To better visualize the close relation between our model predictions of Bayesian surprise and dACC fMRI response, we constructed GLM2, where, instead of directly using P(stop) as parametric modulator, we divided the go and stop trials into two bins according to P(stop): low and high. We computed the regressor's coefficients and performed the ROI analysis with leave-six-out cross-validations. This analysis shows that the dACC cluster (Fig. 3A) correlates positively with P(stop) on go trials, and negatively with P(stop) on stop trial, just as predicted by the Bayesian model (Fig. 3C). Note that dACC activation is not correlated with SPE related to P(stop), which would be negatively correlated with P(stop) on both go trials (0 − P(stop)) and stop trials (1 − P(stop)).
dACC encoding of signed prediction error related to error likelihood
We next examined whether, in addition to encoding Bayesian surprise related to stimulus outcome, dACC serves some role related to error processing, since it has previously been implicated in error monitoring (Holroyd et al., 2004) and error anticipation (Botvinick et al., 2001; Brown and Braver, 2005; Alexander and Brown, 2010), and post-error slowing of go RT is often found in the stop-signal explicit task (Li et al., 2008a). Our optimal-Bayes decision model (Shenoy and Yu, 2011) offers no normative reason why there ought to be post-error slowing, instead predicting it as an indirect consequence of errors being more common on stop trials, and stop trials having the immediate effect of elevating anticipated P(stop), which causes slowing (Fig. 2A). As expected, once we regressed out the effect of P(stop), there was no direct effect of anticipated error likelihood, P(error), on go RT (R2 = 0.03, p = 0.17, Fig. 4B). However, in case this null result is due to our model being mis-specified, or the brain implementing essentially non-Bayesian processes, we also regressed go RT directly against error/correct on last trial (1, error; 0, correct), and found no significant correlation (R2 < 0.01, p > 0.05 for all) after regressing out the effects of P(stop). In contrast, there is significant residual correlation between go RT and P(stop), after go RT is first regressed against P(error) (R2 = 0.70, p < 10−10, Fig. 4A). Go RT also significantly depends on P(stop), after regressing out error on previous trial (mean R2 = 0.19, p < 0.05 for all subjects). This analysis excludes the possibility of pure error-driven slowing, beyond an indirect effect of post-stop slowing, as the result does not depend on our particular model parameterization for generating P(error). These results indicate that the post-error slowing in the stop-signal tasks is due to subjects' strategically slowing down after stop trials, and not due to errors per se. Of course, this finding does not preclude errors directly affecting slowing in other cognitive tasks.
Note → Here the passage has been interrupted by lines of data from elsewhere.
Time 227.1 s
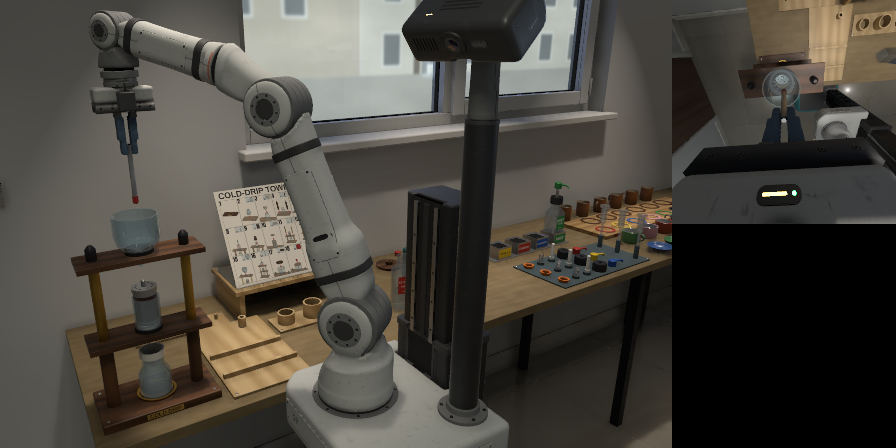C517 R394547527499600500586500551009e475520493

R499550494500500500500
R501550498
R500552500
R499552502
Analogous to the behavioral results, we found that dACC was not positively correlated with P(error) (p > 0.05, uncorrected) or with Bayesian surprise (UPE) related to P(error) (contrast SuccessP(error) > ErrorP(error)) in GLM1. These results directly contradict the error likelihood hypothesis (Brown and Braver, 2005). The lack of dACC activation in response to the UPE related to P(error) suggests that dACC encoding of Bayesian surprise is specific to stimulus uncertainty.
However, we did find that the small dACC ROI (Fig. 5A, magenta) resides in a large cluster that is robustly anti-correlated with P(error) (contrast (Stop+Go)P(error) < 0, MNI coordinates [−3 14 40], T-value = 4.53, p < 0.0001, uncorrected, Figure 5A, yellow) and shows a main effect of response outcome (contrast SE > SS, Fig. 5A, green). These results suggest the hypothesis that dACC specifically encodes SPE related to P(error), as the SPE is anti-correlated for both error (1 − P(error)) and correct (0 − P(error)) trials, and should have a main effect of error over correct trials.
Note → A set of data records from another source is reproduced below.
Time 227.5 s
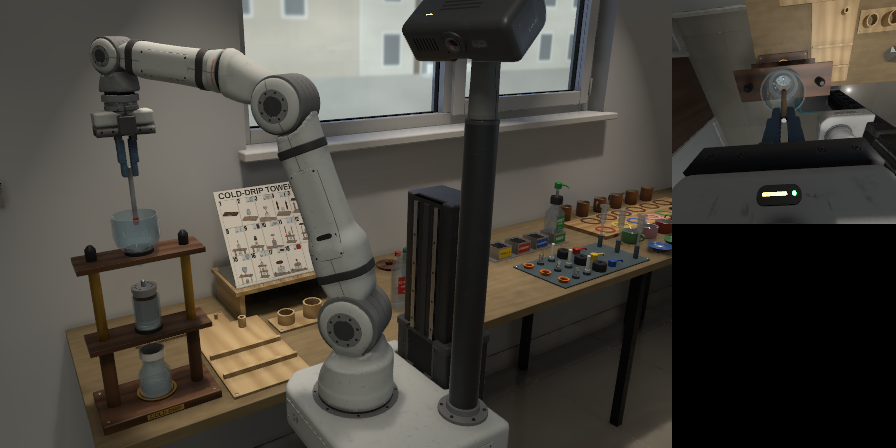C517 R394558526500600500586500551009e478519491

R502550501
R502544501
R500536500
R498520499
To examine whether dACC still responds to Bayesian surprise related to P(stop) after accounting for the negative correlation with P(error), we constructed GLM1*, identical to GLM1 except for switching the order of P(stop) and P(error). We found that there was still significant response of the dACC cluster to both SPE related to P(error) and UPE related to P(stop) (p < 0.001), and still no significant dACC response to error-related UPE (p > 0.05).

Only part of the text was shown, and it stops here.